Updated 24 November 2025
  • Azerbaijani Sign Language Dataset (AzSLD) is a comprehensive public corpus featuring three modalities for isolated sign recognition, fingerspelling, and sentence-level translation.
  • The dataset provides detailed frame-level annotations and a pip-installable data loader, ensuring consistent data collection under controlled conditions.
  • AzSLD supports low-resource sign language research with benchmarks for transformer and ConvLSTM models, facilitating advances in automated sign recognition.

The Azerbaijani Sign Language Dataset (AzSLD) is a public, large-scale multimodal corpus tailored for computer vision research in sign language recognition and translation, specifically targeting Azerbaijani Sign Language (AzSL). Published and curated by Alishzade and Hasanov, AzSLD supports research into isolated sign recognition, fingerspelling, and sentence-level translation. It is accompanied by comprehensive documentation, frame-level linguistic annotations, and baseline data processing software (Alishzade et al., 19 Nov 2024, Alishzade et al., 17 Nov 2025).

1. Composition and Structure

AzSLD is composed of three principal modalities:

  • Fingerspelling/alphabet-level: Images and short videos for each of the 32 letters in the Azerbaijani Latin script.
  • Word-level: Isolated signs for the 100 most frequent words in Azerbaijani, represented as RGB video clips.
  • Sentence-level: 500 sentences oriented toward social-service scenarios, with each sentence performed by 18–25 signers.

Key statistics:

Subset #Classes #Samples Format
Fingerspelling 32 10,864 images + 3,587 vids JPG / MP4
Word-level 100 ≈19,800–21,300 MP4
Sentence-level 500 9,000–12,500 MP4 + JSON annot.

The complete corpus encapsulates ≈65 hours of video with a total of over 30,000 samples. For isolated word recognition tasks, an internally curated subset (“AzSLD-isolated”) contains exactly 100 classes × 18 samples/class = 1,800 uniformly distributed videos (Alishzade et al., 17 Nov 2025).

2. Data Collection and Recording Conditions

All recordings were made under controlled laboratory conditions:

  • Cameras: Two Full-HD RGB cameras (frontal and upper-left side views), 30 fps, 1920×1080 resolution.
  • Background/Illumination: White, uniform, non-textured backdrop and standardized lighting.
  • Signer Demographics: 43 unique signers (42 DHH, 1 CODA, plus professional interpreters); majority are adult, both male and female, but finer demographic breakdown is not reported.
  • Protocol: All participants signed informed consent documents and the project adheres to Fairness, Accountability, Transparency, and Ethics (FATE) guidelines. No in-the-wild or spontaneous signing data is included (Alishzade et al., 19 Nov 2024).

Signers performed all classes in uniform studio conditions with fixed camera distance and position to maximize consistency and facilitate later processing.

3. Annotation and Data Splitting

Annotation protocols ensure utility for both isolated and continuous recognition:

  • Labeling:
    • Fingerspelling: Each image/video mapped to its corresponding letter.
    • Word-level: Each folder named for the ground-truth token (integer-encoded for model use).
    • Sentence-level: Gloss boundaries provided as JSON entries (label, start_frame, end_frame), with sentence-level spoken-Azerbaijani translations.
  • Glosses: Only manual linguistic boundaries and translations are provided; non-manual features are not yet annotated.
  • Data Splits: Default split is 80 % training / 20 % test (via included data loader), but variations (e.g., five-fold signer-independent cross-validation for the 1,800-sample subset) are used in benchmarking (Alishzade et al., 17 Nov 2025).

No inter-annotator agreement statistics have been published.

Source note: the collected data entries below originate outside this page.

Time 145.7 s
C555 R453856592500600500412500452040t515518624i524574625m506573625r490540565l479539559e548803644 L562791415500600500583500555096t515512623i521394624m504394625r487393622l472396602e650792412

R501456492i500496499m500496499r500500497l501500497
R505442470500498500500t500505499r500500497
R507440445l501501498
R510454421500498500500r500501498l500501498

4. Preprocessing and Feature Representation

Raw video samples are distributed unprocessed; the reference software enables:

  • Frame Extraction: Uniform, optionally padding or interpolating to a fixed count (default 64).
  • Spatial Normalization: Central cropping/padding to 224×224 pixels; pixel normalization to [0, 1].
  • Manual Landmark Extraction: For research on the 1,800-sample subset, 63-dimensional hand landmark vectors per frame are derived using MediaPipe Holistic: 21 points per hand × 3D.
  • Temporal Alignment: Dynamic Time Warping (DTW) with a Sakoe–Chiba band (width = 10 frames); resampling to 64 frames using cubic spline interpolation (Alishzade et al., 17 Nov 2025).
  • Label Encoding: Integer and one-hot vector formats for model consumption; mapping files provided as pickled Python objects.
  • No Precomputed Features: Skeleton/keypoints, optical flow, or appearance-based features are not bundled with the base release, except as derived in secondary research contexts.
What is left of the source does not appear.